Commotio Retinae is a transient opacification of the retina due to outer retinal disruption occurring in a contre-coup fashion after blunt trauma injury.^1,2 Histological studies in animals and humans after ocular blunt trauma have revealed that disruption occurs at the level of the photoreceptor outer segments and retinal pigment epithelium (RPE).^2,3 Recent reports using optical coherence tomography (OCT) have shown detectable disruption at the level of photoreceptor inner segment/outer segment junction and RPE ^4-6 and that these changes may be reversible overtime with restoration of normal outer retinal architecture.⁵ However, resolution of existing OCT technology may not be sensitive enough to detect photoreceptor disruption. Adaptive optics (AO) imaging systems enable cellular-resolution imaging of the human retina, and there is a growing number of cases where deficits have been visible on AO images but not on OCT. Here we present a case of subclinical photoreceptor disruption after head trauma as seen by adaptive optics scanning ophthalmoloscope (AOSO) not apparent clinically or on spectral domain-OCT.

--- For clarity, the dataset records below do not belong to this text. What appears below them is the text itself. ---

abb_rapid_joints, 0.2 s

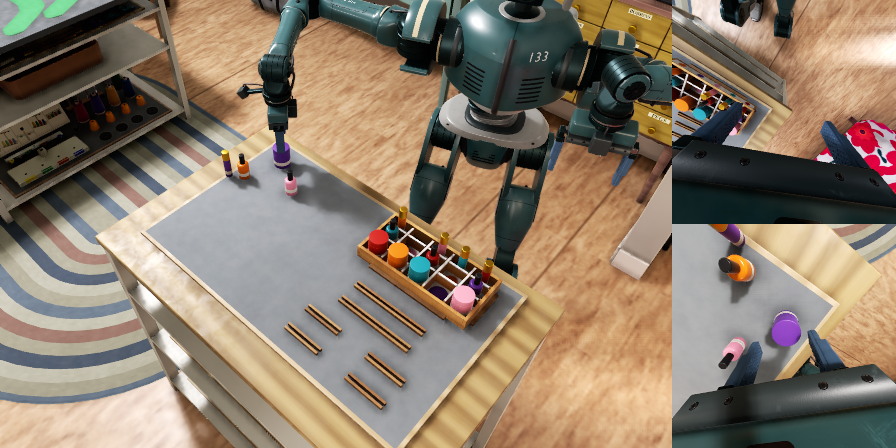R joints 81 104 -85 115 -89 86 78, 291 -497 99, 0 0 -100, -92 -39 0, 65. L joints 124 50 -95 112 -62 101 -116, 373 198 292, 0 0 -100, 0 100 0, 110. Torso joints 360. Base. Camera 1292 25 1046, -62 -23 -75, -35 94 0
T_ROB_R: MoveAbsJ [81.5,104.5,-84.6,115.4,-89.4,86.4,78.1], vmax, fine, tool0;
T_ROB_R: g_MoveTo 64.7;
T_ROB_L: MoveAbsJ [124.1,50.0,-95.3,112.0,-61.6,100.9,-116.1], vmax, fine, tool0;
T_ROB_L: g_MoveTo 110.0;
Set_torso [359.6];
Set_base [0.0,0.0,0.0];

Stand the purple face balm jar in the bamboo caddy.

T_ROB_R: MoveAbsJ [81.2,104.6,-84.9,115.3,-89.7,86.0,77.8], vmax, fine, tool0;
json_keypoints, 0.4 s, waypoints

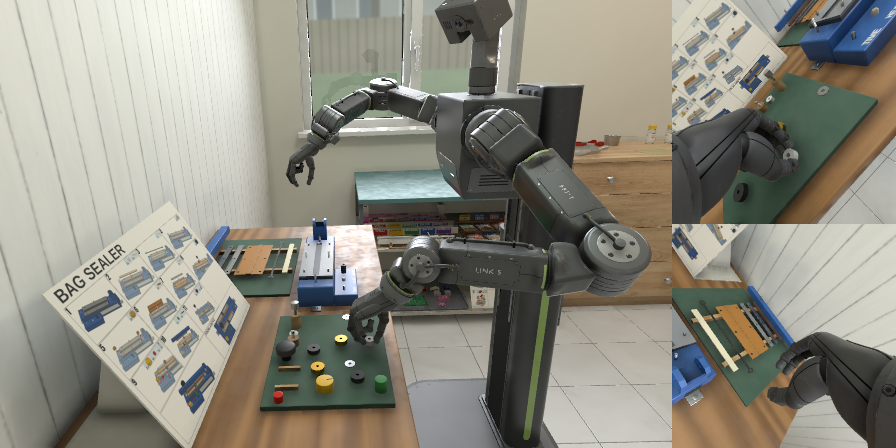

A 43-year-old male described a 5-year history of a stable, crescent-shaped purple scotoma nasal to central fixation in his right eye that developed after an industrial accident in which he sustained significant head and body trauma. A complete ophthalmic examination revealed best-corrected vision of 20/20 OU and no fundus findings or abnormalities. Fluorescein angiogram (FA) and spectral domain optical coherence tomography (SD-OCT) (Spectralis SD-OCT, Heidelberg Engineering, Carlsbad, CA) were unremarkable. (Figure 1) Humphrey Visual Field 10-2 testing and microperimetry revealed a small nonspecific area of functional visual loss near fixation in the right eye. Images of the photoreceptor mosaic near the fovea were acquired using a newly developed AOSO. Images were processed and registered using custom MatLab software (The Math works, Natwick, MA). While foveal cone density was normal, the AOSO images revealed a well-defined crescent-shaped area of photoreceptor disruption just temporal to the fovea. (Figure 2A – large arrows) Other focal areas of photoreceptor irregularities were also seen superior, temporal and inferior temporal to the fovea. (Figure 2A- small arrows) Both cone and rod photoreceptors were visualized with this AOSO imaging, and both cell types appear to be disrupted. (Figure 2 A, B)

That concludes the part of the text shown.